Reckitt Benckiser increases 2013 full year dividend by 2%
Highlights: Full Year
- Total growth (ex RBP, constant) of +7% – exceeding targets. Acquisitions outperforming initial growth expectations on the back of rapid integration and synergy delivery.
- Net revenue LFL +5% growth (ex RBP) – sustained strong performance from ENA (Europe and North America) and LAPAC (Latin America and Asia Pacific). RUMEA (Russia, Middle East and Africa) LFL growth +5%.
- High quality, Health & Hygiene led growth; Durex, Mucinex, Strepsils, Dettol, Lysol, Harpic and Finish particularly strong, offsetting planned streamlining of portfolio brands.
- Significant gross margin expansion of +150bps to 59.4%, driven by mix, pricing, cost optimization initiatives and Private Label discontinuation.

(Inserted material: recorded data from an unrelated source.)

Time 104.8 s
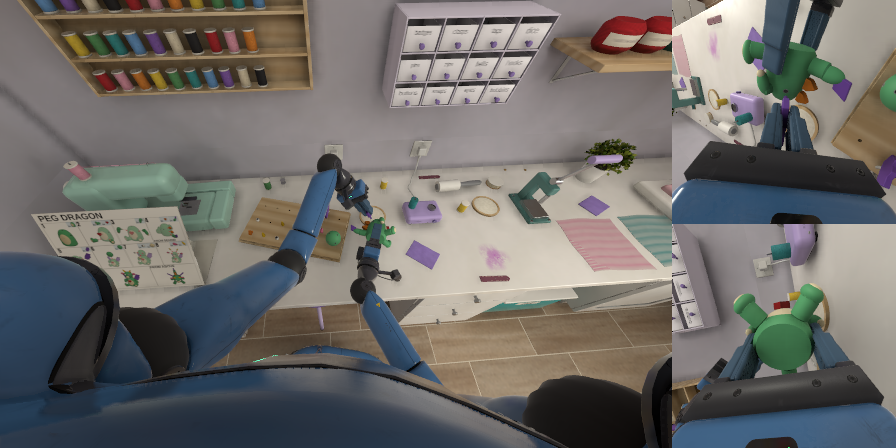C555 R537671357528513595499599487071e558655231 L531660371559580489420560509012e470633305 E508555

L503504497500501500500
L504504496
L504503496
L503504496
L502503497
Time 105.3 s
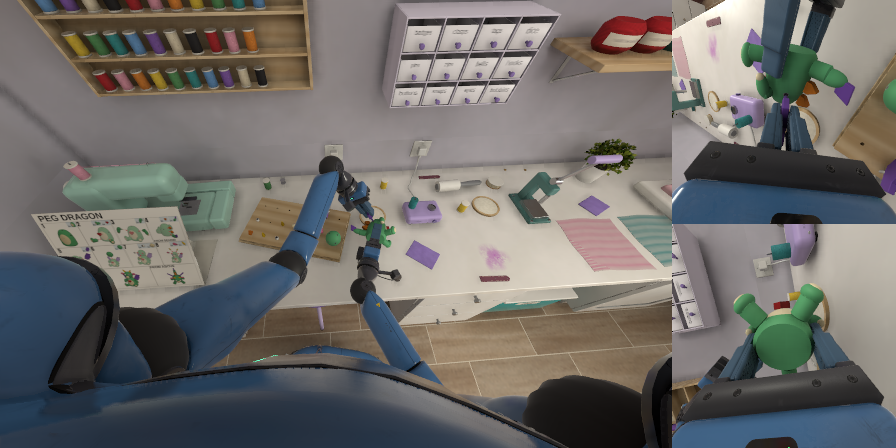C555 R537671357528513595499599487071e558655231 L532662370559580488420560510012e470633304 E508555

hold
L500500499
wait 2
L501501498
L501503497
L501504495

- Continued increased investment in sustainable growth. +£100m BEI (+30bps) - ex RBP.
- Operating profit (ex RBP)** adjusted +7% (constant). Margins up +20bps to 23.6% – exceeding targets.

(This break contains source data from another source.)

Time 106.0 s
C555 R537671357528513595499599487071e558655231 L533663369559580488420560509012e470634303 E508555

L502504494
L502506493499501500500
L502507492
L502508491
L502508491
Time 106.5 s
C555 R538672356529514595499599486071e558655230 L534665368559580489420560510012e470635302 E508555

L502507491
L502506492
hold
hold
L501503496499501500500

- Adjusted net income +2% (+2% constant): adjusted diluted EPS of 269.8p (+2%).
- Net working capital improvement of £163m to minus £863m – better receivables and inventory.

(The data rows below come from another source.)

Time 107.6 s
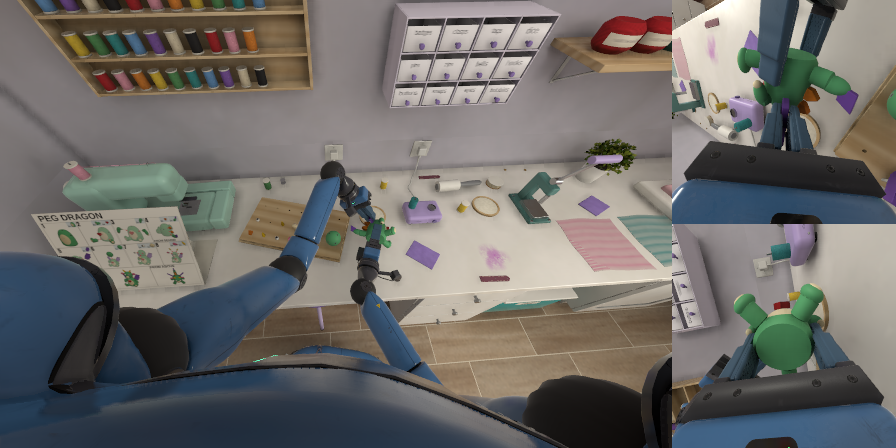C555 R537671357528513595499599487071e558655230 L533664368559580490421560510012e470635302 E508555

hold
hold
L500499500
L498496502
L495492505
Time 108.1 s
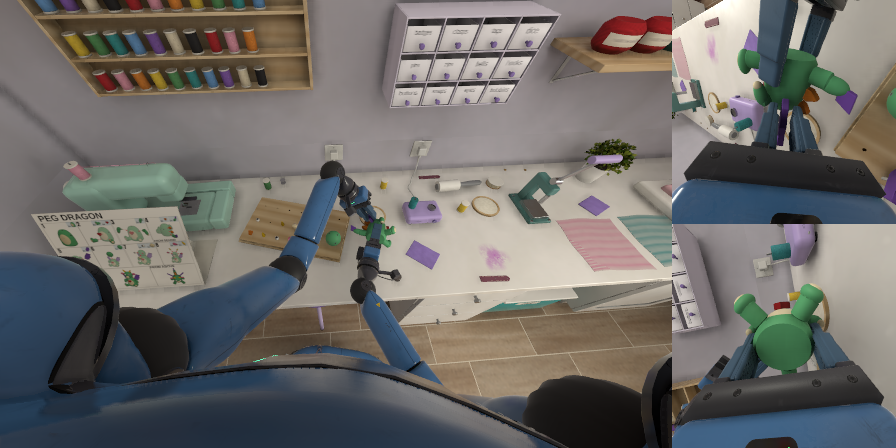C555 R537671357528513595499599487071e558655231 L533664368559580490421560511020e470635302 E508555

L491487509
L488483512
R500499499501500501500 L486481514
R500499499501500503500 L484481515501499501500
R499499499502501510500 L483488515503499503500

- Net debt reduced by £0.3bn to £2.1bn (2012: £2.4bn). Free cash flow > 100% of net income.
- The Board recommends a final dividend of 77p per share bringing the total dividend for 2013 to 137p (+2% versus 2012).
- RB Pharmaceuticals (RBP) – Net revenue -8% (constant), ahead of expectations as US Film share maintained; strategic review underway.
- Q4 net revenue LFL growth +4% (ex RBP) reflecting continued strong performance from Health/Hygiene Powerbrands in challenging market conditions.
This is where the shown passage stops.